Maybe this will help?

**jjjjL** · 01-28-2004, 04:27 PM

this code was last built on windows and i didn't save the defines I added to compile in linux.

yeah, program all those functions in prime.c with LARGE_INTEGER to just return 0 in linux. they are of no importance. that's how the regular linux version works. I only included them to save me from having to modify more of woltman's code.

you'll probably also want to not include windows.h but i'm sure you excluded that as well.

Cheers,
Louie

**jjjjL** · 01-28-2004, 04:56 PM

Originally posted by hc_grove
BTW: There really should be a license attached, to clarify what might be done with the code.

I don't really care for licenses.
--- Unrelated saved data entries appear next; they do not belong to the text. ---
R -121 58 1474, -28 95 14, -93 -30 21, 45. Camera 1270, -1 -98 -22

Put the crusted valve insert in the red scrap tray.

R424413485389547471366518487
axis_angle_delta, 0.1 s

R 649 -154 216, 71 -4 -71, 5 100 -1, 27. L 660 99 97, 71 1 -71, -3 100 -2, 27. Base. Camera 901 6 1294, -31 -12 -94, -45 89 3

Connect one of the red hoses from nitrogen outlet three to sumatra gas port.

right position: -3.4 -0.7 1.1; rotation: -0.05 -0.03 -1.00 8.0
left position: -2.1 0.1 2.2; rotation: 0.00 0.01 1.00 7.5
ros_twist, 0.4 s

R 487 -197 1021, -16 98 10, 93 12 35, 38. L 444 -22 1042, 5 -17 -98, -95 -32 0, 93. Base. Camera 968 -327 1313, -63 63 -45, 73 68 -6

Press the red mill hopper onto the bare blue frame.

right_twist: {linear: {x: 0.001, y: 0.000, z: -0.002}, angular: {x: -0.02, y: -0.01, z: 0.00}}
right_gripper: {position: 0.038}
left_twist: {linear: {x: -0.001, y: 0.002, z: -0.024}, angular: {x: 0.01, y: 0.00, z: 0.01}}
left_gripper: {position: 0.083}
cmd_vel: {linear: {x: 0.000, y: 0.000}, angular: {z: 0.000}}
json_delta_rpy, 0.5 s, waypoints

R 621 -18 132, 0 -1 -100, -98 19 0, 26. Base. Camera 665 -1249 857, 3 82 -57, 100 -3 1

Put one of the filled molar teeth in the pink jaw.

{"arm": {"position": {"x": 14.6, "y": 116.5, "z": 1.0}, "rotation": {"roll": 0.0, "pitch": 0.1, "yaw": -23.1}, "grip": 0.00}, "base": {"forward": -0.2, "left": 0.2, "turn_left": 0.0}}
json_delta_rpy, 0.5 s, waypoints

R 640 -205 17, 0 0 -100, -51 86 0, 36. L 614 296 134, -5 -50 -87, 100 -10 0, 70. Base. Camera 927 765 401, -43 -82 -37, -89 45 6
You'd have to convince me that there was a good reason for adding one.

I don't care if someone makes a closed source version of the factorer.

I don't care if someone makes a version of the factorer that's incorrect or doesn't work (because the verifier script won't accept a bad factor).

I don't care if someone uses it in a commercial application... because if one existed, they'd probably just hire me to help them make it work anyway.

Aren't those the standard rights that free source people take away from others with licenses?

I'm totally honest here, if there's a good reason to add a license, I'll do it. But from what I know about them, it doesn't seem to make sense in this case. But I could be wrong. Let me know.

Cheers,
Louie

**hc_grove** · 01-28-2004, 05:05 PM

Modifying those functions to just return 0 helped. Apart from some warnings I now only get the following:

Code:

prime.o(.text+0xa713): In function `is_valid_double':
: undefined reference to `eisvaliddouble'
gw/mult.o(_TEXT32+0x5f): In function `_gwinfo1':
: undefined reference to `_CPU_L2_CACHE_SIZE'
collect2: ld returned 1 exit status
make: *** [sbfactor] Error 1

I don't understand the first one there is no is_valid_double function i prime.c.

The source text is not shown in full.